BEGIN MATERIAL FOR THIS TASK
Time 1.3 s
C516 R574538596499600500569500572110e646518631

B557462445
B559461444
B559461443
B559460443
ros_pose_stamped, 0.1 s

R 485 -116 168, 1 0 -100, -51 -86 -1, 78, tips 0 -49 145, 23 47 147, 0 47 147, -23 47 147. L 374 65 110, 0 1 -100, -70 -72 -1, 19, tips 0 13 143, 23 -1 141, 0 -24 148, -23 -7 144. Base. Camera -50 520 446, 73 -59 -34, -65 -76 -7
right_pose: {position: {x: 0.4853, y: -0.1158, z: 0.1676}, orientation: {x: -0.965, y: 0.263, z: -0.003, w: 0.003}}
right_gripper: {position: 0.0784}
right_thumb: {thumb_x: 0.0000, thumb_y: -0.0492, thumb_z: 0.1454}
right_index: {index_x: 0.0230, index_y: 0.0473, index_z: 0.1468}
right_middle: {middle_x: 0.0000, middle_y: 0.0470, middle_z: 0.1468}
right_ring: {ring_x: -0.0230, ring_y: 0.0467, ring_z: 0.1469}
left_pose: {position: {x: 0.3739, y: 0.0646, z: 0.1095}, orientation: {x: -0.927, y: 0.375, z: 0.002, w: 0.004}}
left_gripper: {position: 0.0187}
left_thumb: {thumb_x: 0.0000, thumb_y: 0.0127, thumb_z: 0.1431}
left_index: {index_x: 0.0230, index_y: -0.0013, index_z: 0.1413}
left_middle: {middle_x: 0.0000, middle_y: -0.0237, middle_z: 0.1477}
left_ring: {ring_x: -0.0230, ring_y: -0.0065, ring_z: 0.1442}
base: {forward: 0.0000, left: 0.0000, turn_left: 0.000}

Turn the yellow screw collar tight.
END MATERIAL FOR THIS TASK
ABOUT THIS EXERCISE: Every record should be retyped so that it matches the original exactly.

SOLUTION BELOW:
Time 1.3 s
C516 R574538596499600500569500572110e646518631

B557462445
B559461444
B559461443
B559460443
ros_pose_stamped, 0.1 s

R 485 -116 168, 1 0 -100, -51 -86 -1, 78, tips 0 -49 145, 23 47 147, 0 47 147, -23 47 147. L 374 65 110, 0 1 -100, -70 -72 -1, 19, tips 0 13 143, 23 -1 141, 0 -24 148, -23 -7 144. Base. Camera -50 520 446, 73 -59 -34, -65 -76 -7
right_pose: {position: {x: 0.4853, y: -0.1158, z: 0.1676}, orientation: {x: -0.965, y: 0.263, z: -0.003, w: 0.003}}
right_gripper: {position: 0.0784}
right_thumb: {thumb_x: 0.0000, thumb_y: -0.0492, thumb_z: 0.1454}
right_index: {index_x: 0.0230, index_y: 0.0473, index_z: 0.1468}
right_middle: {middle_x: 0.0000, middle_y: 0.0470, middle_z: 0.1468}
right_ring: {ring_x: -0.0230, ring_y: 0.0467, ring_z: 0.1469}
left_pose: {position: {x: 0.3739, y: 0.0646, z: 0.1095}, orientation: {x: -0.927, y: 0.375, z: 0.002, w: 0.004}}
left_gripper: {position: 0.0187}
left_thumb: {thumb_x: 0.0000, thumb_y: 0.0127, thumb_z: 0.1431}
left_index: {index_x: 0.0230, index_y: -0.0013, index_z: 0.1413}
left_middle: {middle_x: 0.0000, middle_y: -0.0237, middle_z: 0.1477}
left_ring: {ring_x: -0.0230, ring_y: -0.0065, ring_z: 0.1442}
base: {forward: 0.0000, left: 0.0000, turn_left: 0.000}

Turn the yellow screw collar tight.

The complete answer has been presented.